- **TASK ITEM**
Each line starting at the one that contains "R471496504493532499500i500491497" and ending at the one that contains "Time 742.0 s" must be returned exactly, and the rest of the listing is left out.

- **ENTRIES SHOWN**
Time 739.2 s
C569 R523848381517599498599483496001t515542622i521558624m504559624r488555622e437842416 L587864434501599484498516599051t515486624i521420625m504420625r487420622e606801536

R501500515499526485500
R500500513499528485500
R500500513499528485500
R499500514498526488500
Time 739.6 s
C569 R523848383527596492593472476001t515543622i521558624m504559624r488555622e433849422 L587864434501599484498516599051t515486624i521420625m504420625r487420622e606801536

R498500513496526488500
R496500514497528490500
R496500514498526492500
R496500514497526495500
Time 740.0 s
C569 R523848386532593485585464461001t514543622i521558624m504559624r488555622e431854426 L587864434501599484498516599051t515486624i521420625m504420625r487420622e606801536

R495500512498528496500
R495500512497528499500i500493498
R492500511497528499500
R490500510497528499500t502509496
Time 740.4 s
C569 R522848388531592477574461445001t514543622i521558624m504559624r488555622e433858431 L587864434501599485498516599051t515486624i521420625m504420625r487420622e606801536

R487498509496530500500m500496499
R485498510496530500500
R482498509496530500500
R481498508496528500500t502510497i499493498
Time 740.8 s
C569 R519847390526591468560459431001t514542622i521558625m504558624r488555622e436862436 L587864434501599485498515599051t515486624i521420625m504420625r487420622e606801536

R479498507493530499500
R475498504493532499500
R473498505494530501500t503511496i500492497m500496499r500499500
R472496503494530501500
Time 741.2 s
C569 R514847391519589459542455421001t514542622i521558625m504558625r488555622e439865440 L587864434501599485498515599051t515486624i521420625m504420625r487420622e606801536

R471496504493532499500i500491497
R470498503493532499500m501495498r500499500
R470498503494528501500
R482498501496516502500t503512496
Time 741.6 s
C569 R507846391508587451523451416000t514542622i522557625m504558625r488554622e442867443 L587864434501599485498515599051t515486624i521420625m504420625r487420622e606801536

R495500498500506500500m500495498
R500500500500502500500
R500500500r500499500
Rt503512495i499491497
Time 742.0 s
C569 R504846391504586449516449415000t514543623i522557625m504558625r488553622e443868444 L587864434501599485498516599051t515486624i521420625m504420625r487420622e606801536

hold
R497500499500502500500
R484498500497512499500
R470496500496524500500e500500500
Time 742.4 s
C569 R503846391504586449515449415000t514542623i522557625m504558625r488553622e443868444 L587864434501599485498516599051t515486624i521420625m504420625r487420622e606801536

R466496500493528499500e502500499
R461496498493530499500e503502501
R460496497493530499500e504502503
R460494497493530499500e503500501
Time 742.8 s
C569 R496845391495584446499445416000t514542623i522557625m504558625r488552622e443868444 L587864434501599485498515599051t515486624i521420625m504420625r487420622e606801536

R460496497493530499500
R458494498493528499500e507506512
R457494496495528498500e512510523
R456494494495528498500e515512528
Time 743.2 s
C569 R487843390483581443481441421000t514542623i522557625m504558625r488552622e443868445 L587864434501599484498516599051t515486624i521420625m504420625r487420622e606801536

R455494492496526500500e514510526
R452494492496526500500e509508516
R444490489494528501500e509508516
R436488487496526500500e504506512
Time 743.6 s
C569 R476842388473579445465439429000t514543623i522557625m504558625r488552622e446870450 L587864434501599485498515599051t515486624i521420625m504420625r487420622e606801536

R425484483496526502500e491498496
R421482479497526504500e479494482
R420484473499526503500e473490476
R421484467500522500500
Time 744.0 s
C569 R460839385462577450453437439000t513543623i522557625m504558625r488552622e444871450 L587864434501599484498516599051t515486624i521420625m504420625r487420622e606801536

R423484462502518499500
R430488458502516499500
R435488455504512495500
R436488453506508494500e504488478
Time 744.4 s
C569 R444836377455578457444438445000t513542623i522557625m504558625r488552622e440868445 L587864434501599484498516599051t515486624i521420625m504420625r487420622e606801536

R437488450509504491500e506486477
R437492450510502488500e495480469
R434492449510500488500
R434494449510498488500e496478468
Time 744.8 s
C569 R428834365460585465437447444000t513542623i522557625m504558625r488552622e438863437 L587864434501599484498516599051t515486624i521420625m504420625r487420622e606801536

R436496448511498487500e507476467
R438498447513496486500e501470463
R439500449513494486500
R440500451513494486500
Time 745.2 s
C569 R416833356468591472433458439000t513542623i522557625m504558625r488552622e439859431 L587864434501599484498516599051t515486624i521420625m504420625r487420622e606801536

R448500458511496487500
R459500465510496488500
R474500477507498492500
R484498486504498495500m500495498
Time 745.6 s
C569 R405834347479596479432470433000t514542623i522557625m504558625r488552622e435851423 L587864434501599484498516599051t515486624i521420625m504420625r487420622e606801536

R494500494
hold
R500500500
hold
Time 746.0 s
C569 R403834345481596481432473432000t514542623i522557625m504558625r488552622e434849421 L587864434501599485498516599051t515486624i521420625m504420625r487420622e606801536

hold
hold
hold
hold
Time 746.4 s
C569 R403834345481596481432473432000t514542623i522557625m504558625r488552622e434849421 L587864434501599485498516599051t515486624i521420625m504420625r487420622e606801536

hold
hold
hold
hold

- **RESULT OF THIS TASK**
R471496504493532499500i500491497
R470498503493532499500m501495498r500499500
R470498503494528501500
R482498501496516502500t503512496
Time 741.6 s
C569 R507846391508587451523451416000t514542622i522557625m504558625r488554622e442867443 L587864434501599485498515599051t515486624i521420625m504420625r487420622e606801536

R495500498500506500500m500495498
R500500500500502500500
R500500500r500499500
Rt503512495i499491497
Time 742.0 s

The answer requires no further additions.